During a Jan. 22 chat session, Tahlequah Police Chief Nate King updated the public on call numbers and the much-anticipated 911 move to the police department.

The department has logged 1,885 calls in the past two weeks; two burglaries; six thefts; 12 shoplifting incidents; and 20 arrests.

“We’ve conducted 772 building checks, 598 citizen contacts which consists of traffic stops or pedestrian stops,” King said. “We’ve work 35 [vehicle crashes] and we taken 80 reports and our average response time in that two weeks has been five minutes and seven seconds.”

King gave a shoutout to Lt. Bryan Qualls, who led the department with 154 calls for service. Lt. Matt Frits and Sgt. Mitchell Sellers conducted and taught the mandatory training day that dealt with custody and control defensive tactics.

“Probably the biggest thing to happen the last two weeks is 911 has moved into the police department. Now we’re still working out some of the kinks but every emergency services dispatcher in the county is now in one room, which is something that hasn’t been since the inception of 911 over 25 years ago,” he said.

The chief said he’s thankful to all organizations that made the move possible. The office of Emergency Management has moved to where the old Cherokee County 911 Center was located on College Avenue.
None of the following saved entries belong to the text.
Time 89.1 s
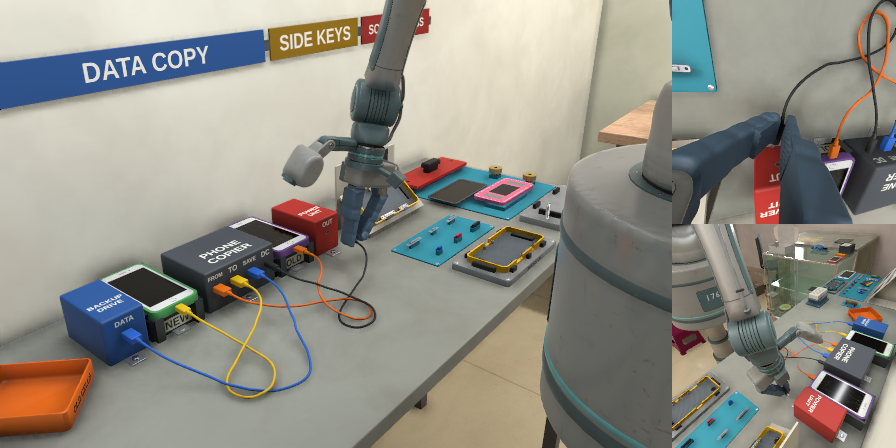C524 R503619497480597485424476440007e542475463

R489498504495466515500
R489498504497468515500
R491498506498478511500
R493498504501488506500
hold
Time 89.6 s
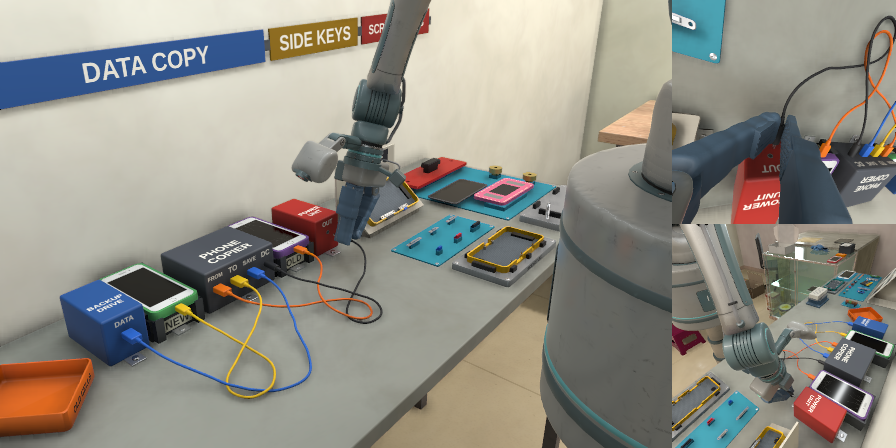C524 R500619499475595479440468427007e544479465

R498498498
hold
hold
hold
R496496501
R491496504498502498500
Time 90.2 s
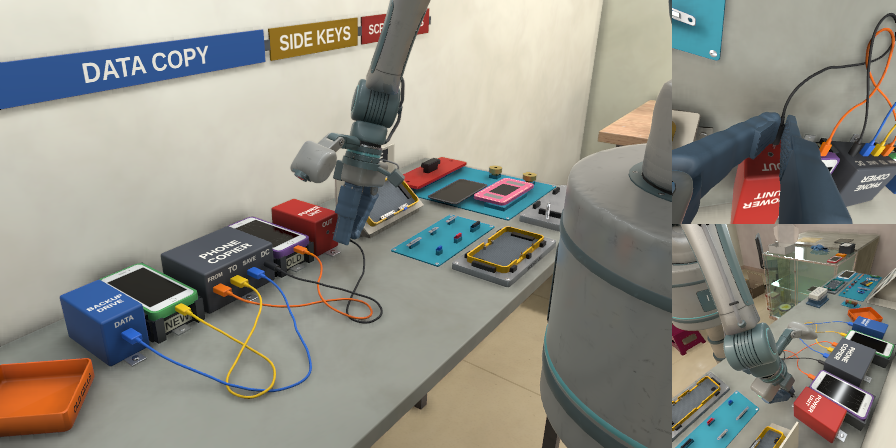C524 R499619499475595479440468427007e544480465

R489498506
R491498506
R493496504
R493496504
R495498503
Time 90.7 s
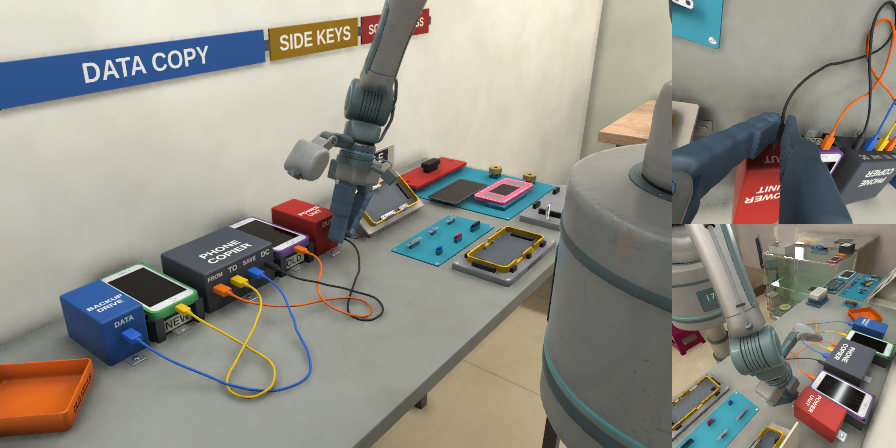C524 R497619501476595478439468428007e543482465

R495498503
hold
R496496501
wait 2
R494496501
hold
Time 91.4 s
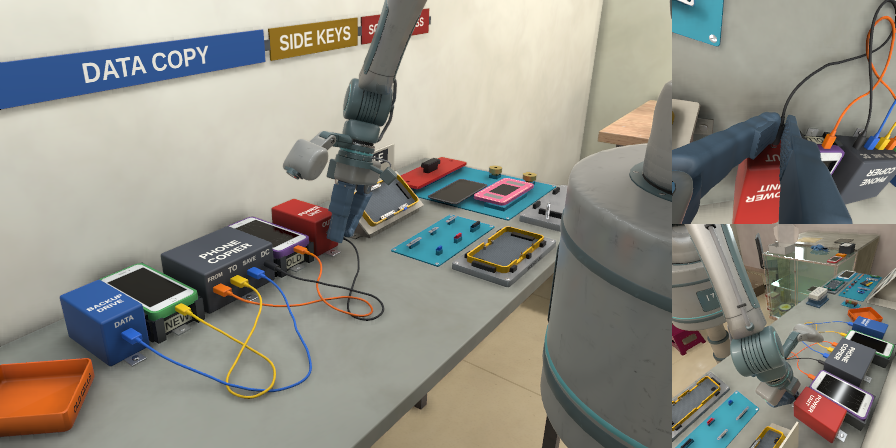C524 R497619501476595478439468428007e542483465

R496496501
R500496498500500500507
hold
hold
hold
“If we were dealing with convenience only, that 911 move would not have happened because it was not convenient for any of the entities involved. The reason this move happened was for the citizens of Cherokee County. Each organization involved in this, it turned their life upside down for lack of a better description,” King said.
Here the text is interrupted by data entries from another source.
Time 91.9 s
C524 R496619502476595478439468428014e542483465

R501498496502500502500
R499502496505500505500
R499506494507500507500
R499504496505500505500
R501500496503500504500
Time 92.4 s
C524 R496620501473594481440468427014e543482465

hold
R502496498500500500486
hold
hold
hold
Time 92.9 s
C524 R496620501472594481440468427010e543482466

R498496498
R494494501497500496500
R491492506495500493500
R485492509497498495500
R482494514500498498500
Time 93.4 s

Officers also provided security at the First United Methodist Church, which was used as a warming station/shelter during the two winter weather events. King said Cherokee Nation Marshal Service stepped in and assisted with shifts.

The city of Tahlequah is having a public meeting, Monday, Jan. 29, wherein public input on city services will be discussed.

“This is our community. It’s a community of 17,000 to 18,000 people but it takes all of us to make Tahlequah what it is and I’m thankful that the mayor and council are welcoming input from the citizens [and] I’ll be there to take any input that anyone has,” he said.